Are we so naïve to think this woman who lived a life of sinful adultery just slipped back into acceptable Jewish behavior and godly living without any setbacks, confrontations, or consequences? Jesus told her she was not condemned. He didn’t tell her there would be no costs. How many Jewish wives do you think trusted her to get within ten feet of their husbands? Do you think she was all of a sudden welcomed at the early morning water gathering group? Or would she still have to come alone to the well in the heat of the day like the Samaritan woman? 

Do we think she was never lonely or longed for a man’s embrace, any man? Was she married? How would her marriage ever heal after this public humiliation even though she was intimately touched by Jesus and His grace?
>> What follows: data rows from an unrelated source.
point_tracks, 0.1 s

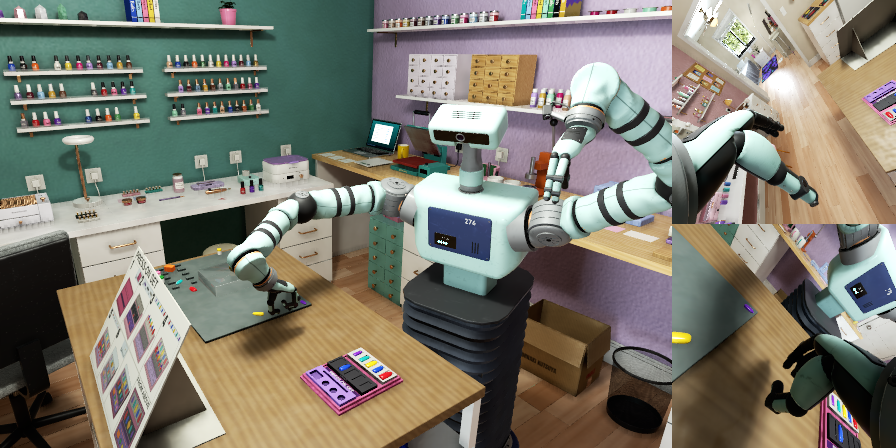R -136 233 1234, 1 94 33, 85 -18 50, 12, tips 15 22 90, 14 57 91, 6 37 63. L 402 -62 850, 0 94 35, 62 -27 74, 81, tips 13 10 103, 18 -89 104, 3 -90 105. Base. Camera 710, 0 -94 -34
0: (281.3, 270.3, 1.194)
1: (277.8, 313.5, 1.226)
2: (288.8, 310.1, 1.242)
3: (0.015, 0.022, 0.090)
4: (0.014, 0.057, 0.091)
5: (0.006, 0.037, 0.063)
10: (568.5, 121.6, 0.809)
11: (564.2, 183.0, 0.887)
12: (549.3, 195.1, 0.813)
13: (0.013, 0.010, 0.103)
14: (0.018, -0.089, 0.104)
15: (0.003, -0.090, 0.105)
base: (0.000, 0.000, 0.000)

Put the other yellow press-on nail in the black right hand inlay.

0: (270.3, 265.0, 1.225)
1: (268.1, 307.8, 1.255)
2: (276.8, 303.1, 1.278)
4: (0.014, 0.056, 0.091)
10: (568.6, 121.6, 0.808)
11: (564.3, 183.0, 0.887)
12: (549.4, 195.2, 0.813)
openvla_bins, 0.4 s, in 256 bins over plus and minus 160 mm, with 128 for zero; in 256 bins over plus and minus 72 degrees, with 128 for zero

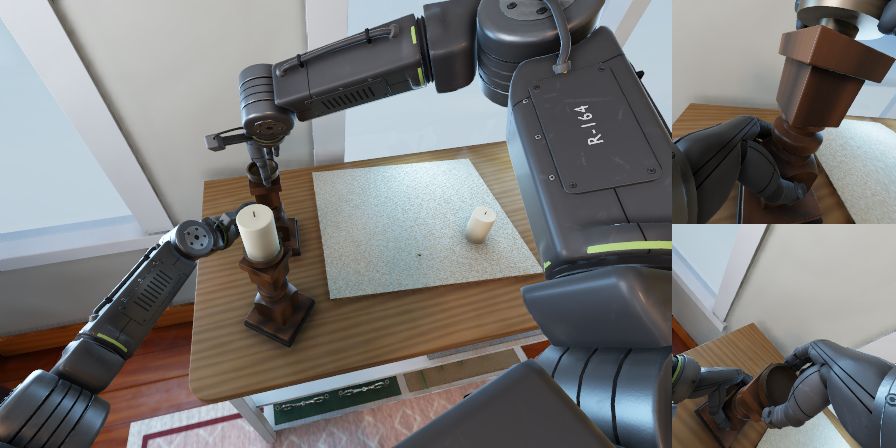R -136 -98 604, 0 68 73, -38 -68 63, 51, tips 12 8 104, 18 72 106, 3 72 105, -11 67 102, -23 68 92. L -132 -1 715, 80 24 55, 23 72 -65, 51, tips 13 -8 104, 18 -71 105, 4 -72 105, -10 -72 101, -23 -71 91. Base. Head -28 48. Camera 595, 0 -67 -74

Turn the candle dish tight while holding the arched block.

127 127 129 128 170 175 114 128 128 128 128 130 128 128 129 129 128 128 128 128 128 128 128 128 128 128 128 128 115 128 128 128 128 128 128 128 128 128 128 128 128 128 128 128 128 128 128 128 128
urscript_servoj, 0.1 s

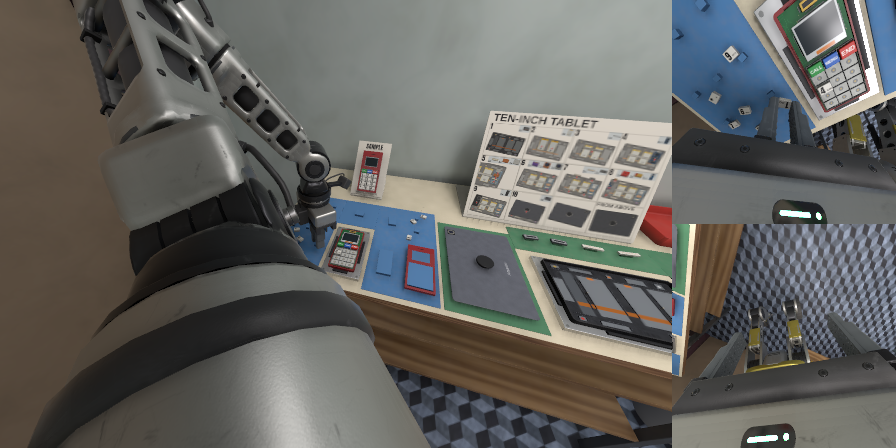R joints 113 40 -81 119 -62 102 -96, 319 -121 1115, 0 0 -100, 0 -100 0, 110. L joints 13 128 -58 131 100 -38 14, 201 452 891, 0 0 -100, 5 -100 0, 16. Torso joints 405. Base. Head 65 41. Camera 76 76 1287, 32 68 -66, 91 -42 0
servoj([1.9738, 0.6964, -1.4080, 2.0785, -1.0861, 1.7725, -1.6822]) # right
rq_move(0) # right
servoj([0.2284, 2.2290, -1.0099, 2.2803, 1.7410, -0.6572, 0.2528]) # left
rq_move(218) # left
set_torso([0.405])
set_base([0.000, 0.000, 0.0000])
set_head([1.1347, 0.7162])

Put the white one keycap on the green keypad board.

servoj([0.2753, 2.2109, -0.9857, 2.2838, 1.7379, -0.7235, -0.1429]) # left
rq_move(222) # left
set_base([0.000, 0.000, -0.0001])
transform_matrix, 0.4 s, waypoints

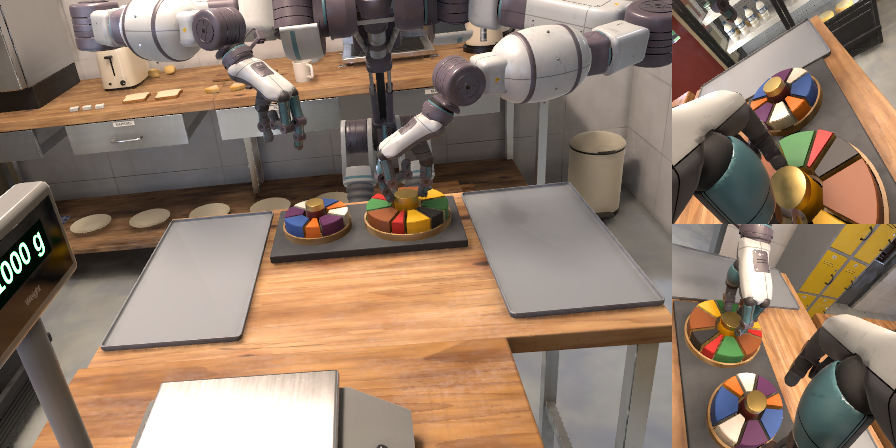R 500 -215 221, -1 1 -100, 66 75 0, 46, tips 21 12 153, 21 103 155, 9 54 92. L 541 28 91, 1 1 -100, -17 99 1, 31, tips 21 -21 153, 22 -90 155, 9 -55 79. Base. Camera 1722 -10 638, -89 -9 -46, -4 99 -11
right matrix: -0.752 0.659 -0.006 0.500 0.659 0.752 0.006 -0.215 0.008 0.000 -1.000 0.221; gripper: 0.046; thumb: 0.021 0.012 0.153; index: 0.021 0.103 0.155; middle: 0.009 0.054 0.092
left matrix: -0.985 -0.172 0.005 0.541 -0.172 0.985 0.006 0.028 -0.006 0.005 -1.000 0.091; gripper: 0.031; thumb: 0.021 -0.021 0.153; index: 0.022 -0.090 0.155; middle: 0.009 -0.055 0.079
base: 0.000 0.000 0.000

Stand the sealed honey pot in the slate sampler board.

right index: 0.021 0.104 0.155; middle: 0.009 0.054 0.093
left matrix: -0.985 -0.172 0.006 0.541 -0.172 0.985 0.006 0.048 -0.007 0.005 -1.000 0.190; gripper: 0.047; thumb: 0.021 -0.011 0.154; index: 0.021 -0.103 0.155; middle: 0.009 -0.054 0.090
Was there anyone who helped her with the practical side of “sin no more”?

Are we ready and able to set parameters for the one another we love so much? Are we ready to come alongside, whatever that might look like, when she does repent and wants to make things right? Are we ready to allow her to earn our trust again or will we withhold that no matter what she does or says? Do we really want her to live not condemned and sin no more?

We may have to get rid of cable TV and computers to help our spouse combat the power of lust. We may need to drive our child to the Christian rehabilitation farm and walk away as he screams curses at us. We may have to visit our child every Sunday afternoon in the jail visiting room. We may have to change locks or leave the presence of our abuser. 

We may have to limit the time and place we are willing to be in contact with these very difficult one anothers. It will not feel like love and it may not look like it, but it may be the most loving thing we can do for them. Can we do that?

How many times do we have to forgive? You know the answer. We forgive an infinite amount of times. Not because they deserve it, but because they don’t deserve it. We forgive because we know we don’t deserve forgiveness either. We are not condoning their sin when we forgive. We are not forgetting. That is impossible for us. We are not stuffing our pain or minimalizing our suffering. We are simply not condemning. This is how Jesus loves even though He has the right to condemn because He is the righteous Judge. 

This is so excruciatingly hard! We must remember the true battle. The one against our sworn enemy, Satan, can only be won on our knees. He wants your loved one. You must determine that by God’s grace and His almighty power, Satan can’t have them!

 Pray right now for the sinful one another in your life. Pray he or she will come to love God more than they love their sin. Pray for yourself that God will use you and that He will show you when to step out of the way. Then praise His name for what He has already done and for what He will do. Stay on your knees. Do not hurry away. Linger in your Father’s embrace.